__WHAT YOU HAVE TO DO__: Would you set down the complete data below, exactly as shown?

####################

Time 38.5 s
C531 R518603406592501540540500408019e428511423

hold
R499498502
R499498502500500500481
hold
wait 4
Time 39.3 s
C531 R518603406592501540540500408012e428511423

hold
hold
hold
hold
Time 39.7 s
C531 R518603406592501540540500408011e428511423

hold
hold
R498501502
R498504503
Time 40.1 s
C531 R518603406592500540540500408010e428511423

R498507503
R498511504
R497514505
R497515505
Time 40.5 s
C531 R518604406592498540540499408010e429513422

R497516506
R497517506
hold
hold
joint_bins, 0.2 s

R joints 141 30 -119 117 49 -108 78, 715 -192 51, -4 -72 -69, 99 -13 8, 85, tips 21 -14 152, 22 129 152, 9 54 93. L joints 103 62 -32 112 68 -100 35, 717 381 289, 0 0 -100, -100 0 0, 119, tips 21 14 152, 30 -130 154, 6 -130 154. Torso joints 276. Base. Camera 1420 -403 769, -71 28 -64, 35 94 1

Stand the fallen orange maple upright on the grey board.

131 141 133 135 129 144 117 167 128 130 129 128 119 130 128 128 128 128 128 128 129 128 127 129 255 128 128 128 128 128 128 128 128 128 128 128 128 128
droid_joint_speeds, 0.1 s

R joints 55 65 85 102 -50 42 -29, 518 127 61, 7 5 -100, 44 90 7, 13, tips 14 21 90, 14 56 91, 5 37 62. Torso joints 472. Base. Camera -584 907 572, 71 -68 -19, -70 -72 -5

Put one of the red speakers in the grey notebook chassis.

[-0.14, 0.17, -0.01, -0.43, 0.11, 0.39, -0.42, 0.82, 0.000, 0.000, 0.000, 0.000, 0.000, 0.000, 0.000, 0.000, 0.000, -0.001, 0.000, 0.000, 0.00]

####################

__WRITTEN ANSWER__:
Time 38.5 s
C531 R518603406592501540540500408019e428511423

hold
R499498502
R499498502500500500481
hold
wait 4
Time 39.3 s
C531 R518603406592501540540500408012e428511423

hold
hold
hold
hold
Time 39.7 s
C531 R518603406592501540540500408011e428511423

hold
hold
R498501502
R498504503
Time 40.1 s
C531 R518603406592500540540500408010e428511423

R498507503
R498511504
R497514505
R497515505
Time 40.5 s
C531 R518604406592498540540499408010e429513422

R497516506
R497517506
hold
hold
joint_bins, 0.2 s

R joints 141 30 -119 117 49 -108 78, 715 -192 51, -4 -72 -69, 99 -13 8, 85, tips 21 -14 152, 22 129 152, 9 54 93. L joints 103 62 -32 112 68 -100 35, 717 381 289, 0 0 -100, -100 0 0, 119, tips 21 14 152, 30 -130 154, 6 -130 154. Torso joints 276. Base. Camera 1420 -403 769, -71 28 -64, 35 94 1

Stand the fallen orange maple upright on the grey board.

131 141 133 135 129 144 117 167 128 130 129 128 119 130 128 128 128 128 128 128 129 128 127 129 255 128 128 128 128 128 128 128 128 128 128 128 128 128
droid_joint_speeds, 0.1 s

R joints 55 65 85 102 -50 42 -29, 518 127 61, 7 5 -100, 44 90 7, 13, tips 14 21 90, 14 56 91, 5 37 62. Torso joints 472. Base. Camera -584 907 572, 71 -68 -19, -70 -72 -5

Put one of the red speakers in the grey notebook chassis.

[-0.14, 0.17, -0.01, -0.43, 0.11, 0.39, -0.42, 0.82, 0.000, 0.000, 0.000, 0.000, 0.000, 0.000, 0.000, 0.000, 0.000, -0.001, 0.000, 0.000, 0.00]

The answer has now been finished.